— Днем были войска. Мундиры — чудно! Не поймешь: наши или французы.
И вот, как после солнца, когда стоит сомкнуть веки и вспыхивают, плывут оранжевые шары, так и сейчас, пока мчались мы по улице Горького, перед нами все краснел огонь и все чернел дым.
— Покажут в кино, поверим, что в самом деле горит, а не понарошке, — медленно усмехнулся шофер, — оно и сейчас даже… — и резко наклонил голову, будто бы желая стряхнуть это наваждение, мешающее ясно видеть беспокойную деловую жизнь города: встречный поток машин, огни светофоров, быстрые толпы…
А я подумал: да, и сейчас даже веришь в подлинность этого огня и дыма, этих карет и будки, и багрово освещенное юное лицо волнует с особенной остротой, как может волновать то, о чем много читал и что воображал, думая о старине. И вот увидел въявь…
И вовсе не нужно лететь к иным созвездиям, чтобы ощутить непостижимую емкость «космической минуты», которая, по Эйнштейну, способна вместить десятилетия, даже века земной жизни.
Старик с пустыми руками
Купе наше ломилось от тугих чемоданов, переполненных корзин, разнообразных кульков и пакетов… Все это было раскидано носильщиками с чисто вокзальной небрежностью и напоминало уголок магазина после землетрясения. Особенно нелепо выглядели узкие щегольские коробки с галстуками под мягким большим, как сугроб, пакетом, видимо, с ватными одеялами. И невольно думалось, зачем одному мужчине столько галстуков? Носить не перекосить, хоть меняй утром и вечером и даже спать в них ложись под новое ватное одеяло.
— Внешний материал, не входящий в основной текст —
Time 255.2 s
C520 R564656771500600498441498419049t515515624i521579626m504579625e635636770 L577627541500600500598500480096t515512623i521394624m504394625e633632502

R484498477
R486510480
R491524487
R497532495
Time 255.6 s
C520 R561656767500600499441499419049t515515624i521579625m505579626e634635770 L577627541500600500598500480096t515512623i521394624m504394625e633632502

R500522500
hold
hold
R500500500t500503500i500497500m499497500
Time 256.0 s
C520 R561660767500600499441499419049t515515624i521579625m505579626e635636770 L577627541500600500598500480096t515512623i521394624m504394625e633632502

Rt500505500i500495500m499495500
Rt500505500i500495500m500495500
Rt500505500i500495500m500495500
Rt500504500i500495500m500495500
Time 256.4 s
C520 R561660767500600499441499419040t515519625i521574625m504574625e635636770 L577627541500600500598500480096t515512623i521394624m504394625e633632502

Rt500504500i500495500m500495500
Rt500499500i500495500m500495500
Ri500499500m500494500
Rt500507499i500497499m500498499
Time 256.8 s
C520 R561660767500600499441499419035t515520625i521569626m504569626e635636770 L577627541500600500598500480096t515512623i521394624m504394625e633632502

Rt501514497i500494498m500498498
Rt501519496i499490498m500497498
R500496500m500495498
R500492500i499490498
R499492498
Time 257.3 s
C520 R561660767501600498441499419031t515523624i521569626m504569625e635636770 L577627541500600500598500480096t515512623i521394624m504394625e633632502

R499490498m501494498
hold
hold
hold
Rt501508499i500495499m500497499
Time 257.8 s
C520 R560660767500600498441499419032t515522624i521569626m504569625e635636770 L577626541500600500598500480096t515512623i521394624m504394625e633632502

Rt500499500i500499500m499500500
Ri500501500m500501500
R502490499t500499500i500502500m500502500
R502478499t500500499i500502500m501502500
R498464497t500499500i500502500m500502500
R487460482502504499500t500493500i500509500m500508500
А мужчина этот, широкоплечий крепыш лет тридцати с чуточку хмельным от дорожных впечатлений и, может быть, рюмки водки лицом, которое было бы, пожалуй, детски добродушным и обаятельным, если бы не фатовские, будто нарисованные усики, стоял посредине, улыбаясь смущенно и счастливо.
Жена его, уже немолодая, худощавая, с лицом сухим и нервным и губами тончайшими, как ребро бумажного листа, пересчитывала:
— …Восемь, девять, десять…
В эту минуту дверь раздвинулась, и вошел старик с маленьким дорожным саквояжем. Он опустил его на пол и живо оглянулся. А за стариком ввалился в купе носильщик, неся обеими руками что-то большое, геометрически точное, закрытое темным сукном, ступая мелко, с осторожностью, растерянно даже… Старик быстро подхватил эту ношу, и они поставили ее бережно на столик, чудом не занятый ничем.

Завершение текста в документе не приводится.